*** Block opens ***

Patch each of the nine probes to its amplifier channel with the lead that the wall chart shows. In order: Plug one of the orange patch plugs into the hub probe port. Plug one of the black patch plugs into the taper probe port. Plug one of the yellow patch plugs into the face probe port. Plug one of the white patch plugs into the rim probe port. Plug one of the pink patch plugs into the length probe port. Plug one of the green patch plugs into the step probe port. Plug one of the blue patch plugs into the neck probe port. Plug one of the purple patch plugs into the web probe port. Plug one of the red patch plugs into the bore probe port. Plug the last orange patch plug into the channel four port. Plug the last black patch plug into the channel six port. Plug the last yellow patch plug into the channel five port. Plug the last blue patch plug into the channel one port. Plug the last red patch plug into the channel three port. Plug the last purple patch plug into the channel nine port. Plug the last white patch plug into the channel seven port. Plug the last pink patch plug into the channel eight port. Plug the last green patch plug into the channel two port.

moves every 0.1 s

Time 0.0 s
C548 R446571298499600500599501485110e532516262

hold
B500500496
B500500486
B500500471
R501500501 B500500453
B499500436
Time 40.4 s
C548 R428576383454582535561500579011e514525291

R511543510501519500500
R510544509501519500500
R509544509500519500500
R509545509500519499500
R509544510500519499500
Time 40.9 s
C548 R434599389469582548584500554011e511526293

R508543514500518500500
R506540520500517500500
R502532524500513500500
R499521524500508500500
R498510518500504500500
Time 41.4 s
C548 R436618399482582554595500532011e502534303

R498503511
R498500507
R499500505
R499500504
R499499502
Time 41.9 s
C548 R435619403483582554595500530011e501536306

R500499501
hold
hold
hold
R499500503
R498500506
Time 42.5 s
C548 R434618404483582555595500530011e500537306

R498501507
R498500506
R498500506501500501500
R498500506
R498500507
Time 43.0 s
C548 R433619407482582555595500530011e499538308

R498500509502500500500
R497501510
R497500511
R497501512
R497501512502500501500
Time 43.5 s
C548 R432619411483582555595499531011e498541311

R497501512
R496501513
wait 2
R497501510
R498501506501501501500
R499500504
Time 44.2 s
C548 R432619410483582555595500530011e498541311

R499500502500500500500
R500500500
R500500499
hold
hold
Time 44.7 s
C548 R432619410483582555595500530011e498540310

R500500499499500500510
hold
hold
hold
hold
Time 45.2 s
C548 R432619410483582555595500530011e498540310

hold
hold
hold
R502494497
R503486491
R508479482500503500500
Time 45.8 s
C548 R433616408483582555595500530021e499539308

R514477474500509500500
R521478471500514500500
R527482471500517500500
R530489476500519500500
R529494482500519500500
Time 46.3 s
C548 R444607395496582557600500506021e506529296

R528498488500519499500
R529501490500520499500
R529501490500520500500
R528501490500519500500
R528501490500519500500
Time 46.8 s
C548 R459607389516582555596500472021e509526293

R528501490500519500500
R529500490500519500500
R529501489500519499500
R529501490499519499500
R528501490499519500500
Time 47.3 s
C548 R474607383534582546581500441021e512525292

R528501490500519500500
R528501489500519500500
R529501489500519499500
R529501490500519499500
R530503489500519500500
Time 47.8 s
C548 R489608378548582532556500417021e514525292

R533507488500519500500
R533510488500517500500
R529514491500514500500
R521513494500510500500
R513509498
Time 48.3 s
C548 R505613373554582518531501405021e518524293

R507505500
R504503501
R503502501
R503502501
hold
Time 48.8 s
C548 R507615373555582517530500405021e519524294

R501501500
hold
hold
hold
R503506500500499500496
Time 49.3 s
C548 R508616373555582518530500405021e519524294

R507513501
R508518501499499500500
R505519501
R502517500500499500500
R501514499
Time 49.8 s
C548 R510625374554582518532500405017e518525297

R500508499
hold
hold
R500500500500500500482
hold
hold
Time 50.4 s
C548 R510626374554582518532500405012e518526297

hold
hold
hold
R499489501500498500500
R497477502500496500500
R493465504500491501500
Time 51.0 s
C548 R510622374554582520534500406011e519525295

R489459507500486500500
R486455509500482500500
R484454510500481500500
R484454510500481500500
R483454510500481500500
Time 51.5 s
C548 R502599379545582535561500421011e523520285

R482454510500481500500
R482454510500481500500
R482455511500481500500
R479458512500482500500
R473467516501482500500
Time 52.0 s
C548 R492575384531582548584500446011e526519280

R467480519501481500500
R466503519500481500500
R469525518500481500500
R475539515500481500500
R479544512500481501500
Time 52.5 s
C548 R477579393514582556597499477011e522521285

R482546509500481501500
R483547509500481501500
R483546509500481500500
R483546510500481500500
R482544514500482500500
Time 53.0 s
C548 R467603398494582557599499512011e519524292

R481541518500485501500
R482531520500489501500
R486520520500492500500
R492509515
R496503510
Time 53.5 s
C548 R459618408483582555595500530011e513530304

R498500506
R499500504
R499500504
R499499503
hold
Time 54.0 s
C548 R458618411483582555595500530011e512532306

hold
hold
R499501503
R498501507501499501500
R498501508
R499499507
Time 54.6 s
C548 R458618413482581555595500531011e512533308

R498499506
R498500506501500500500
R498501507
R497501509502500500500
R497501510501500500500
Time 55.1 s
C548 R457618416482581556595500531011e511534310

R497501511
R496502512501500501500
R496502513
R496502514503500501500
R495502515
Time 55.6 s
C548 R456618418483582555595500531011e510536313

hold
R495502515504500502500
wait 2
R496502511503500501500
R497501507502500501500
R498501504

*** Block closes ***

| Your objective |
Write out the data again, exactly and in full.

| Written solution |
Patch each of the nine probes to its amplifier channel with the lead that the wall chart shows. In order: Plug one of the orange patch plugs into the hub probe port. Plug one of the black patch plugs into the taper probe port. Plug one of the yellow patch plugs into the face probe port. Plug one of the white patch plugs into the rim probe port. Plug one of the pink patch plugs into the length probe port. Plug one of the green patch plugs into the step probe port. Plug one of the blue patch plugs into the neck probe port. Plug one of the purple patch plugs into the web probe port. Plug one of the red patch plugs into the bore probe port. Plug the last orange patch plug into the channel four port. Plug the last black patch plug into the channel six port. Plug the last yellow patch plug into the channel five port. Plug the last blue patch plug into the channel one port. Plug the last red patch plug into the channel three port. Plug the last purple patch plug into the channel nine port. Plug the last white patch plug into the channel seven port. Plug the last pink patch plug into the channel eight port. Plug the last green patch plug into the channel two port.

moves every 0.1 s

Time 0.0 s
C548 R446571298499600500599501485110e532516262

hold
B500500496
B500500486
B500500471
R501500501 B500500453
B499500436
Time 40.4 s
C548 R428576383454582535561500579011e514525291

R511543510501519500500
R510544509501519500500
R509544509500519500500
R509545509500519499500
R509544510500519499500
Time 40.9 s
C548 R434599389469582548584500554011e511526293

R508543514500518500500
R506540520500517500500
R502532524500513500500
R499521524500508500500
R498510518500504500500
Time 41.4 s
C548 R436618399482582554595500532011e502534303

R498503511
R498500507
R499500505
R499500504
R499499502
Time 41.9 s
C548 R435619403483582554595500530011e501536306

R500499501
hold
hold
hold
R499500503
R498500506
Time 42.5 s
C548 R434618404483582555595500530011e500537306

R498501507
R498500506
R498500506501500501500
R498500506
R498500507
Time 43.0 s
C548 R433619407482582555595500530011e499538308

R498500509502500500500
R497501510
R497500511
R497501512
R497501512502500501500
Time 43.5 s
C548 R432619411483582555595499531011e498541311

R497501512
R496501513
wait 2
R497501510
R498501506501501501500
R499500504
Time 44.2 s
C548 R432619410483582555595500530011e498541311

R499500502500500500500
R500500500
R500500499
hold
hold
Time 44.7 s
C548 R432619410483582555595500530011e498540310

R500500499499500500510
hold
hold
hold
hold
Time 45.2 s
C548 R432619410483582555595500530011e498540310

hold
hold
hold
R502494497
R503486491
R508479482500503500500
Time 45.8 s
C548 R433616408483582555595500530021e499539308

R514477474500509500500
R521478471500514500500
R527482471500517500500
R530489476500519500500
R529494482500519500500
Time 46.3 s
C548 R444607395496582557600500506021e506529296

R528498488500519499500
R529501490500520499500
R529501490500520500500
R528501490500519500500
R528501490500519500500
Time 46.8 s
C548 R459607389516582555596500472021e509526293

R528501490500519500500
R529500490500519500500
R529501489500519499500
R529501490499519499500
R528501490499519500500
Time 47.3 s
C548 R474607383534582546581500441021e512525292

R528501490500519500500
R528501489500519500500
R529501489500519499500
R529501490500519499500
R530503489500519500500
Time 47.8 s
C548 R489608378548582532556500417021e514525292

R533507488500519500500
R533510488500517500500
R529514491500514500500
R521513494500510500500
R513509498
Time 48.3 s
C548 R505613373554582518531501405021e518524293

R507505500
R504503501
R503502501
R503502501
hold
Time 48.8 s
C548 R507615373555582517530500405021e519524294

R501501500
hold
hold
hold
R503506500500499500496
Time 49.3 s
C548 R508616373555582518530500405021e519524294

R507513501
R508518501499499500500
R505519501
R502517500500499500500
R501514499
Time 49.8 s
C548 R510625374554582518532500405017e518525297

R500508499
hold
hold
R500500500500500500482
hold
hold
Time 50.4 s
C548 R510626374554582518532500405012e518526297

hold
hold
hold
R499489501500498500500
R497477502500496500500
R493465504500491501500
Time 51.0 s
C548 R510622374554582520534500406011e519525295

R489459507500486500500
R486455509500482500500
R484454510500481500500
R484454510500481500500
R483454510500481500500
Time 51.5 s
C548 R502599379545582535561500421011e523520285

R482454510500481500500
R482454510500481500500
R482455511500481500500
R479458512500482500500
R473467516501482500500
Time 52.0 s
C548 R492575384531582548584500446011e526519280

R467480519501481500500
R466503519500481500500
R469525518500481500500
R475539515500481500500
R479544512500481501500
Time 52.5 s
C548 R477579393514582556597499477011e522521285

R482546509500481501500
R483547509500481501500
R483546509500481500500
R483546510500481500500
R482544514500482500500
Time 53.0 s
C548 R467603398494582557599499512011e519524292

R481541518500485501500
R482531520500489501500
R486520520500492500500
R492509515
R496503510
Time 53.5 s
C548 R459618408483582555595500530011e513530304

R498500506
R499500504
R499500504
R499499503
hold
Time 54.0 s
C548 R458618411483582555595500530011e512532306

hold
hold
R499501503
R498501507501499501500
R498501508
R499499507
Time 54.6 s
C548 R458618413482581555595500531011e512533308

R498499506
R498500506501500500500
R498501507
R497501509502500500500
R497501510501500500500
Time 55.1 s
C548 R457618416482581556595500531011e511534310

R497501511
R496502512501500501500
R496502513
R496502514503500501500
R495502515
Time 55.6 s
C548 R456618418483582555595500531011e510536313

hold
R495502515504500502500
wait 2
R496502511503500501500
R497501507502500501500
R498501504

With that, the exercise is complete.